Many of you will remember a few hubs back when I mentioned I had finally come to a conclusion of what I want to do with the rest of my life. Well, now I've decided where I want to do it. For a year or so now North Carolina has been pulling at me, I don't quite know why, but the idea of living near the beach has been something I've strived for. So, today I began job/apartment searching down in N.C., only on craigslist, mind you, and I wasn't finding much, really nothing in my field. Then I thought about looking at the Southern Carolina and still nothing. This though is when I found my state of choice. Just above S.C. on the craigslist list of states was Rhode Island, a short hop, skip, and jump from my current home in Massachusetts. I'm pretty close to my family and my ancestors have lived in the same area of Massachusetts pretty much since they came here, so I've always had a hard time wanting to leave. My heart really is in Massachusetts. I think this is probably why the idea of N.C. never quite felt right. After all, I'd have to take a plane home, or drive for hours on highways, something I'm not incredibly fond of. Rhode Island though, puts me close to the beach, and keeps me close to Boston. A city I am falling in love with.

The career side of things

After deciding that perhaps Rhode Island was where I was meant to be I did a bit of job searching on craigslist. Would you believe I found a good five or six different possible jobs in the area? I couldn't believe it. I went from finding nothing entry-level enough for me, to all kinds of possible job opportunities. I was/am excited at all of the possible jobs. Looking in R.I. also makes it easier on the job hunt. After all, getting to Rhode Island for a job interview is a ton easier than getting to North Carolina. I also was worried that no one in N.C. would be interested in bringing down an entry-level person to interview, after all, couldn't they find other people closer to them? This fixes it all.

The housing side of things

I'd once contemplated moving to Michigan, my sister and her family live there, and housing is very cheap. I always envied the fact that she rented a whole house, I want to do that. I've lived in both apartment complexes and apartments in houses, and would love to have a little house to call my own, even if it was just a rental. In my search for affordable housing in R.I. I didn't come across any houses for rent, but what I did come across was just about as good. One and two bedroom apartments for rent. I have recently been looking in the Massachusetts area I just moved out of and it seems that I won't be able to find any one bedroom apartments. I generally get along well with people but for some reason have a bit of trouble getting along well with roomies. It's not that we don't get along, we do, but perhaps I am looking for more from a roomie. Generally the roommates I've lived with since college have lived their own lives seperate from my own.

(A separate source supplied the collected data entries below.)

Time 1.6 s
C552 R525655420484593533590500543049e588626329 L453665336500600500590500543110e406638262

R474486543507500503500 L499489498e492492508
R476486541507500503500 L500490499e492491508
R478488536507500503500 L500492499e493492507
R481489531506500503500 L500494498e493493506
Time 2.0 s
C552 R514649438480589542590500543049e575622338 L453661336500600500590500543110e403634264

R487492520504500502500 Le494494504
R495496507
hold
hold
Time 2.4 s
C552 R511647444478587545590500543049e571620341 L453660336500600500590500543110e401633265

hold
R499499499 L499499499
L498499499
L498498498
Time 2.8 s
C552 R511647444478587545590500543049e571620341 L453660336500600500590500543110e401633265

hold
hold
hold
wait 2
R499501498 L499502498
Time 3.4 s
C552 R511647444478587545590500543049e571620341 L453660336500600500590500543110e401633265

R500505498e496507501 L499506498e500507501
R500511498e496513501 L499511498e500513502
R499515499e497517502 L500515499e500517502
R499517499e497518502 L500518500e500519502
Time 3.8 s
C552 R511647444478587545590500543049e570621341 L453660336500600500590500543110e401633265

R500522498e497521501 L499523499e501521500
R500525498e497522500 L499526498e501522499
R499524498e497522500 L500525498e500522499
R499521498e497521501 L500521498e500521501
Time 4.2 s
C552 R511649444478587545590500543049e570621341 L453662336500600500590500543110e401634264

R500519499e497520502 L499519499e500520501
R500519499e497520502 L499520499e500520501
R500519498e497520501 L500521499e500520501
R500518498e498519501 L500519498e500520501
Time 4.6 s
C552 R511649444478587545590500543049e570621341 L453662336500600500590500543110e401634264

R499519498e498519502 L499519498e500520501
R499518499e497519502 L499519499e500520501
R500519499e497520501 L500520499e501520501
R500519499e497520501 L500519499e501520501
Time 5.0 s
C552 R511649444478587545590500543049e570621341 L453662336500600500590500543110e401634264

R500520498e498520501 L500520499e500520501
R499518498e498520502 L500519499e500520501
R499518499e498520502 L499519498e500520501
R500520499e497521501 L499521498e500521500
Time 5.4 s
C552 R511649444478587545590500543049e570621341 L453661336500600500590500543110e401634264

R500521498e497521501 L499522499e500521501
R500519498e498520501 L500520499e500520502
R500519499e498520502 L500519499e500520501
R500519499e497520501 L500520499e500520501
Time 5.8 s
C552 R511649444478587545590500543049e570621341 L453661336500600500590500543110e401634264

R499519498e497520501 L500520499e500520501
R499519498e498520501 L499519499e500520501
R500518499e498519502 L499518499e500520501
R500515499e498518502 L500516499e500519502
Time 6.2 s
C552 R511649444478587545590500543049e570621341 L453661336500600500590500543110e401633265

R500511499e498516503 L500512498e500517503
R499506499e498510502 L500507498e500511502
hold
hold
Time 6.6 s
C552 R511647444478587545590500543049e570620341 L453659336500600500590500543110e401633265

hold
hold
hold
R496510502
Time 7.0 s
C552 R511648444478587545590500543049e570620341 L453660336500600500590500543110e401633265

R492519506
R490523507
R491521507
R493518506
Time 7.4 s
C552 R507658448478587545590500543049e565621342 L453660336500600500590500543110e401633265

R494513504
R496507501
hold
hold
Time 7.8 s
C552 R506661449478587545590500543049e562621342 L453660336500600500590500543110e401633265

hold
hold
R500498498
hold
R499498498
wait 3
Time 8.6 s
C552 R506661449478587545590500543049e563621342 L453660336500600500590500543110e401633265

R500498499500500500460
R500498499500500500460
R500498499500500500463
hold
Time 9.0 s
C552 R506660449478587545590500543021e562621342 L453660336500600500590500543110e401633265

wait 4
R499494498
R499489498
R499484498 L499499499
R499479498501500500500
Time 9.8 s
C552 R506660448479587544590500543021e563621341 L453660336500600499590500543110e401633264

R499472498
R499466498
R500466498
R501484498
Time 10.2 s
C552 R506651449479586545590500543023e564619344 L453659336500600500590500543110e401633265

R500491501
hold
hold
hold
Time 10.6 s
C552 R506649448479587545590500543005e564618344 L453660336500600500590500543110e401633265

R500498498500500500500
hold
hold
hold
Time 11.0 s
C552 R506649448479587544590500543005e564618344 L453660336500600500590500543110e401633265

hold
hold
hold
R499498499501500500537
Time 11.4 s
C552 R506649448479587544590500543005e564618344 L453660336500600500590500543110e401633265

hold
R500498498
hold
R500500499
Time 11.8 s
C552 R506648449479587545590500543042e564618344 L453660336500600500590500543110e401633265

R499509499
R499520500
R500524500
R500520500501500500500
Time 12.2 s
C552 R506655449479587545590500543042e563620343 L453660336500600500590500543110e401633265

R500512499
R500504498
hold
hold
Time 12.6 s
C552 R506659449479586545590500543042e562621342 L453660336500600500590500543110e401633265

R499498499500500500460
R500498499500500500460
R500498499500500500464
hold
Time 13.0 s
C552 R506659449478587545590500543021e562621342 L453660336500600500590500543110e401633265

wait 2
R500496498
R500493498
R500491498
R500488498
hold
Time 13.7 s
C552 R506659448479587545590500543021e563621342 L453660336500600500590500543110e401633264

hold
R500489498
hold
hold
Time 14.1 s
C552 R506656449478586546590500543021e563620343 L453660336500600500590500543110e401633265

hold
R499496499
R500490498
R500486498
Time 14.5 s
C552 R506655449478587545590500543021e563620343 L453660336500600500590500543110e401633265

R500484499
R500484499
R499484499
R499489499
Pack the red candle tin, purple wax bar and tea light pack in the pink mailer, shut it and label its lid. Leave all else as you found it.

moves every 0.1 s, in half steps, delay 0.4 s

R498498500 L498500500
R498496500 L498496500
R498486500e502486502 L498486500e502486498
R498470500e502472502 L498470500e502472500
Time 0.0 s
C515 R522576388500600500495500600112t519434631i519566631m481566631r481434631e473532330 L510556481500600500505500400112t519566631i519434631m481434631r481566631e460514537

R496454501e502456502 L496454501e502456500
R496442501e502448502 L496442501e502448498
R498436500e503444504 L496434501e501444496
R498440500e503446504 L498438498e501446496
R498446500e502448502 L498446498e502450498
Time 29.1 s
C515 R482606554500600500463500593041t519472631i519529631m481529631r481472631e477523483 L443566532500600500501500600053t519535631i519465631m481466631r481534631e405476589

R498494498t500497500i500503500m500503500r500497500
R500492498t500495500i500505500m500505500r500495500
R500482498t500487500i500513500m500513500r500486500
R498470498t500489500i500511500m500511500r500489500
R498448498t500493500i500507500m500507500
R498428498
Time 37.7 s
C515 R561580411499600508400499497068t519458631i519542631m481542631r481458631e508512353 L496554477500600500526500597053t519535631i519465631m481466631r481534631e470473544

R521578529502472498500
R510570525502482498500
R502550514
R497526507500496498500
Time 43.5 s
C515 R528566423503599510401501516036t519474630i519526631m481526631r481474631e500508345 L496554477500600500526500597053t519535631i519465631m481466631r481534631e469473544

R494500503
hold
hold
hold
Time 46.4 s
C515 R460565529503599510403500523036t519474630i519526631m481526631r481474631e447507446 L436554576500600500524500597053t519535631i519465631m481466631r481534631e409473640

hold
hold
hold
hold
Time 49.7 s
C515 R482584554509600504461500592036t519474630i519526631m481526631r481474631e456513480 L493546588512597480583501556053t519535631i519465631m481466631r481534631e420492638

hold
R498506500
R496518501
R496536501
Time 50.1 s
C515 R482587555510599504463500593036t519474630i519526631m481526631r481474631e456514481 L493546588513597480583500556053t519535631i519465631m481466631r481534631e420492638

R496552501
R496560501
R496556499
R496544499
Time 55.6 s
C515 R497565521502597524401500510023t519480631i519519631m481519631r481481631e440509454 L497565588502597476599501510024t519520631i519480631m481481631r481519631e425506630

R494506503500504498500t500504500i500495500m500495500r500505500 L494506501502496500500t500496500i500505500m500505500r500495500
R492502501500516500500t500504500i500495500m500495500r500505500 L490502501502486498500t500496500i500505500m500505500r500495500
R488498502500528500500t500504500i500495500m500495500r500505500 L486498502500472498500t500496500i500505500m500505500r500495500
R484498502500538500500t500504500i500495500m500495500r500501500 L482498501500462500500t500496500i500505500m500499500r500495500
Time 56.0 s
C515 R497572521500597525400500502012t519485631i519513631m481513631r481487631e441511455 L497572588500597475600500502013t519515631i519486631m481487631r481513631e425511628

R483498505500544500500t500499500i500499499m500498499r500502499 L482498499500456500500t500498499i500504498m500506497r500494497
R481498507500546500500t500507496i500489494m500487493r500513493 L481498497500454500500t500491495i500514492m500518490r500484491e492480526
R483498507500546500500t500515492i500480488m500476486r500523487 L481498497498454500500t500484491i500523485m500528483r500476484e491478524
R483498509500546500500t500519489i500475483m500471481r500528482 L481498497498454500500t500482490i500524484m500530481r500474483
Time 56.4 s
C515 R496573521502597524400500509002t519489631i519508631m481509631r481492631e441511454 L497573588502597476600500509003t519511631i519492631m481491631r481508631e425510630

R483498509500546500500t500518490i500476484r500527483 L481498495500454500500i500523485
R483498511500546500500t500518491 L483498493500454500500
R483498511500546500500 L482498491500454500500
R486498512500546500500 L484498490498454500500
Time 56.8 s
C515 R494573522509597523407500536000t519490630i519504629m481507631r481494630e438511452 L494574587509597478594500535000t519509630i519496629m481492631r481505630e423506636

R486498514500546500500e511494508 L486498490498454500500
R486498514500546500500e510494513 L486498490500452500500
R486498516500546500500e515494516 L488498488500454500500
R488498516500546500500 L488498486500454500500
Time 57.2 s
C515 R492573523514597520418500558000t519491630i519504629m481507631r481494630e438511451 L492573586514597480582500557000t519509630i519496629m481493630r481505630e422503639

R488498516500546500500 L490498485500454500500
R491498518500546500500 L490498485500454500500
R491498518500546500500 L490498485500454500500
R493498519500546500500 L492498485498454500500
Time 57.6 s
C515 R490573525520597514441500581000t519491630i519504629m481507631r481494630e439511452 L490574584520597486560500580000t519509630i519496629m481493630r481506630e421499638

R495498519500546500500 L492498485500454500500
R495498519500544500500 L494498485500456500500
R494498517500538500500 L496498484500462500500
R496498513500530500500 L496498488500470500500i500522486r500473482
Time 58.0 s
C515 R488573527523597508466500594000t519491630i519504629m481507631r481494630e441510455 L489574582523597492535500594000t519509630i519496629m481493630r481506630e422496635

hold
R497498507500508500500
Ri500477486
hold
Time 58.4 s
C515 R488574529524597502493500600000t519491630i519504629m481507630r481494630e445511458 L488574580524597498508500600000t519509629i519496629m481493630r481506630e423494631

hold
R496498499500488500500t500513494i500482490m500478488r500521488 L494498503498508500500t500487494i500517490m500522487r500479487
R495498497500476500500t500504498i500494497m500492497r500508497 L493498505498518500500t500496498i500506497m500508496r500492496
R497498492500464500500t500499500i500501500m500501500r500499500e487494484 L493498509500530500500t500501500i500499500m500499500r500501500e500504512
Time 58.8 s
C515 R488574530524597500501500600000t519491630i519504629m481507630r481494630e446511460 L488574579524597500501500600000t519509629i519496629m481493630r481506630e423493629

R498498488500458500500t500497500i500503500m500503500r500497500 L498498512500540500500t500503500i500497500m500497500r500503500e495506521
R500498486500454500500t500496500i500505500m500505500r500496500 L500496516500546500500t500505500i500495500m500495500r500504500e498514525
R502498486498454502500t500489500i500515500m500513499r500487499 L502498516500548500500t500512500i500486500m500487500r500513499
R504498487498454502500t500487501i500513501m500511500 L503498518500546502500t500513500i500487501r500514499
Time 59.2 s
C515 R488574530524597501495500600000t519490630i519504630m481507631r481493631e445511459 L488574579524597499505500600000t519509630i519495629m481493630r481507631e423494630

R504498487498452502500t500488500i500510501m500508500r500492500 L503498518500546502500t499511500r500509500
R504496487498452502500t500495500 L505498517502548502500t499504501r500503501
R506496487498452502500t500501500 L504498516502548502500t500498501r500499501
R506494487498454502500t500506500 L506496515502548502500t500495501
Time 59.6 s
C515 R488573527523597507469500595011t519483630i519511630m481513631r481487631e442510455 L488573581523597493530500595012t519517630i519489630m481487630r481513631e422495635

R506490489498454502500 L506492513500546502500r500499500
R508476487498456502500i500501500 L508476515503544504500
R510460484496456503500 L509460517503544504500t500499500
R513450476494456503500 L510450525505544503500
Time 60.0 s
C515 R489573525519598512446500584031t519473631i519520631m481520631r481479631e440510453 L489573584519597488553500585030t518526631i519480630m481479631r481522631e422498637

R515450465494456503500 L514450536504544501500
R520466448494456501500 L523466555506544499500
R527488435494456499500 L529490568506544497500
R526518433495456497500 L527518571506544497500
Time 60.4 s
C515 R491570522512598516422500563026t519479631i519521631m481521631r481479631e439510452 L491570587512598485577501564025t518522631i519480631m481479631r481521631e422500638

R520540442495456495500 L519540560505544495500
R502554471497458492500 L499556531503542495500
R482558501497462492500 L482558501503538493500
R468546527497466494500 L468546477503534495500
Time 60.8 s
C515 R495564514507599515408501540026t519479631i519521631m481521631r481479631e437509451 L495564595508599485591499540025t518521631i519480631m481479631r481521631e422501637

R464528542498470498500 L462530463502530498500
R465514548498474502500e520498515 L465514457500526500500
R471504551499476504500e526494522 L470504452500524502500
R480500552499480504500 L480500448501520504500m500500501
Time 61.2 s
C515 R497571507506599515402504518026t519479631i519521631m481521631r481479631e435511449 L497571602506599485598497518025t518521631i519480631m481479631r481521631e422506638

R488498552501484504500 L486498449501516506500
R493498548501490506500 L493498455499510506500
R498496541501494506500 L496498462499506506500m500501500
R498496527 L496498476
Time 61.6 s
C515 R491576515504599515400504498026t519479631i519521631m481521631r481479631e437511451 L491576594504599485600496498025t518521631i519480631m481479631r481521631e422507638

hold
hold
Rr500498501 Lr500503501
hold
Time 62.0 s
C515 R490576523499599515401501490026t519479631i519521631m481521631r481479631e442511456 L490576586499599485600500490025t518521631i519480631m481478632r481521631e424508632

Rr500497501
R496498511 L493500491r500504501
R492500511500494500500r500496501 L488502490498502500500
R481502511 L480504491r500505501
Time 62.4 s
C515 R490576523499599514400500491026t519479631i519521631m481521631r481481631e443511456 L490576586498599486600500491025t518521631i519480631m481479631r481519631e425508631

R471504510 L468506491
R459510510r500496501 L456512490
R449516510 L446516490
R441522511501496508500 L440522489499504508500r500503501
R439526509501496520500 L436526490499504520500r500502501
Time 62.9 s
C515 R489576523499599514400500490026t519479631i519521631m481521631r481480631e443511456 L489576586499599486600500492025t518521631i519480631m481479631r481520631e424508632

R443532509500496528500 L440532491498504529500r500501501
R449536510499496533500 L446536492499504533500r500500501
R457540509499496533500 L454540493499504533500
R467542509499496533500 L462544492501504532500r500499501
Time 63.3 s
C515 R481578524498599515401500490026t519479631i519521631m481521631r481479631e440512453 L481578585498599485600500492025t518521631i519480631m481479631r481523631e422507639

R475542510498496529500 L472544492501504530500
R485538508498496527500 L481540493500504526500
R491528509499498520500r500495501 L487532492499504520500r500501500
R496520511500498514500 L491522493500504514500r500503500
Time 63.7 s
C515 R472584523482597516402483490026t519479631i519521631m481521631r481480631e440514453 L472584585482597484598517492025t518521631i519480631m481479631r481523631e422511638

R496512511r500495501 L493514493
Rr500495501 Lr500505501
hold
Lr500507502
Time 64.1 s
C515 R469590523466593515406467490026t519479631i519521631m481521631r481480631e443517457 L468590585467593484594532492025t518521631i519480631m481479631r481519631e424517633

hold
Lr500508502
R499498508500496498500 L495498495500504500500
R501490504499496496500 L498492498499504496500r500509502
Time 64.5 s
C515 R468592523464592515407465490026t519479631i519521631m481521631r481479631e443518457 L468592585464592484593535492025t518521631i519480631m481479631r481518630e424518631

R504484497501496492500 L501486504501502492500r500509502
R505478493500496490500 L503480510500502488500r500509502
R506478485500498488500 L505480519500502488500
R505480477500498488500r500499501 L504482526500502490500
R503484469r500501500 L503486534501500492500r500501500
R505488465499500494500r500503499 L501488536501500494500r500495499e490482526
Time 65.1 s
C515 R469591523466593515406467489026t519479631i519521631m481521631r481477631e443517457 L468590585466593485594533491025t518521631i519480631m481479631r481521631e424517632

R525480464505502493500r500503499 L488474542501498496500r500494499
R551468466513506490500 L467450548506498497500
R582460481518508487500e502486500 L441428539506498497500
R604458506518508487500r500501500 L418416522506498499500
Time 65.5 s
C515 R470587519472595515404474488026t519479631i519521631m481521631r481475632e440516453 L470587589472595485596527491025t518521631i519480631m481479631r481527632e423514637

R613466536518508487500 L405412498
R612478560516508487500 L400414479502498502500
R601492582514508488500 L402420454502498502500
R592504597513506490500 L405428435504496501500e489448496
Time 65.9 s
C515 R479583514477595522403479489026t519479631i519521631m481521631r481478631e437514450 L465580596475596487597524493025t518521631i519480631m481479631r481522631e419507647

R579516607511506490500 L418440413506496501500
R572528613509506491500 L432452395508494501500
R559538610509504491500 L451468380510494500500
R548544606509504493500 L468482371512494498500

This was a big change from my college years, when you were guaranteed to have 1 or maybe even 5 other people ready, willing, and able to drop whatever they were doing and go to the bar, or a road trip, or whatever caught your fancy. Since college, I have only lived on my own once. The first month or so it was almost debilitating. I would go home and sit around and do nothing, panic attacks were always ready and willing to jump out at me. I made it through, and am thinking that I would like to enjoy that again. If the house was messy, so what, if I wanted to have friends over, there was never anyone to tell us to be quiet, and I got to decorate it just the way I wanted. I'm quite looking forward to that again.